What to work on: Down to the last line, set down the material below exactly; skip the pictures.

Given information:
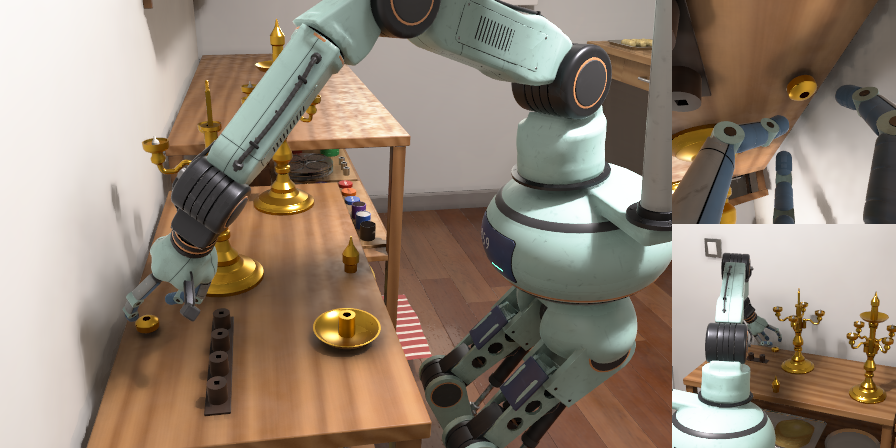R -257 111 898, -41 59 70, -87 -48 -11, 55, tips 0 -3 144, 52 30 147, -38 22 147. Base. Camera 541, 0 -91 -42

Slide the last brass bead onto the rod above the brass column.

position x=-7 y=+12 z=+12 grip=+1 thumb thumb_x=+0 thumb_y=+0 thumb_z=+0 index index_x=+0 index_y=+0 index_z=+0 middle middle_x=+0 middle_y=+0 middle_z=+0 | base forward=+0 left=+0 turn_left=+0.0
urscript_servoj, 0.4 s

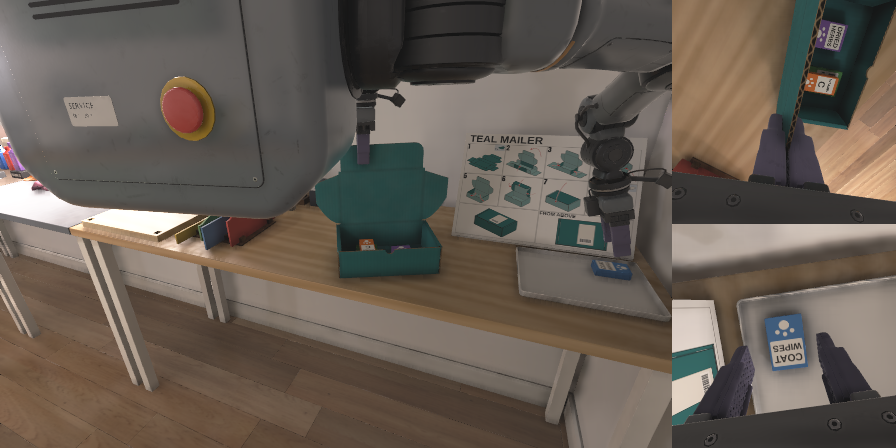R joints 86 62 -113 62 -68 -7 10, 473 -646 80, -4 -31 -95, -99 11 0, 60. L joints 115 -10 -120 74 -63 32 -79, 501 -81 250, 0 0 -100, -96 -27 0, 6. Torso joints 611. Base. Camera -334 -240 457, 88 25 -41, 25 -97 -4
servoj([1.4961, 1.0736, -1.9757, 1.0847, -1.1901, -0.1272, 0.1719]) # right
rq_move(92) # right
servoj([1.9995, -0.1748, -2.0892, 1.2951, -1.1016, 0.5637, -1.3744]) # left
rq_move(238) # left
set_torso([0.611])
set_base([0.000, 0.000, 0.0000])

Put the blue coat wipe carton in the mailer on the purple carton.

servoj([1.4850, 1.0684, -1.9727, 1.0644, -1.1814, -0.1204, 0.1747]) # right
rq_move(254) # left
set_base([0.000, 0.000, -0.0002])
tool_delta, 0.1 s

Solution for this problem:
R -257 111 898, -41 59 70, -87 -48 -11, 55, tips 0 -3 144, 52 30 147, -38 22 147. Base. Camera 541, 0 -91 -42

Slide the last brass bead onto the rod above the brass column.

position x=-7 y=+12 z=+12 grip=+1 thumb thumb_x=+0 thumb_y=+0 thumb_z=+0 index index_x=+0 index_y=+0 index_z=+0 middle middle_x=+0 middle_y=+0 middle_z=+0 | base forward=+0 left=+0 turn_left=+0.0
urscript_servoj, 0.4 s

R joints 86 62 -113 62 -68 -7 10, 473 -646 80, -4 -31 -95, -99 11 0, 60. L joints 115 -10 -120 74 -63 32 -79, 501 -81 250, 0 0 -100, -96 -27 0, 6. Torso joints 611. Base. Camera -334 -240 457, 88 25 -41, 25 -97 -4
servoj([1.4961, 1.0736, -1.9757, 1.0847, -1.1901, -0.1272, 0.1719]) # right
rq_move(92) # right
servoj([1.9995, -0.1748, -2.0892, 1.2951, -1.1016, 0.5637, -1.3744]) # left
rq_move(238) # left
set_torso([0.611])
set_base([0.000, 0.000, 0.0000])

Put the blue coat wipe carton in the mailer on the purple carton.

servoj([1.4850, 1.0684, -1.9727, 1.0644, -1.1814, -0.1204, 0.1747]) # right
rq_move(254) # left
set_base([0.000, 0.000, -0.0002])
tool_delta, 0.1 s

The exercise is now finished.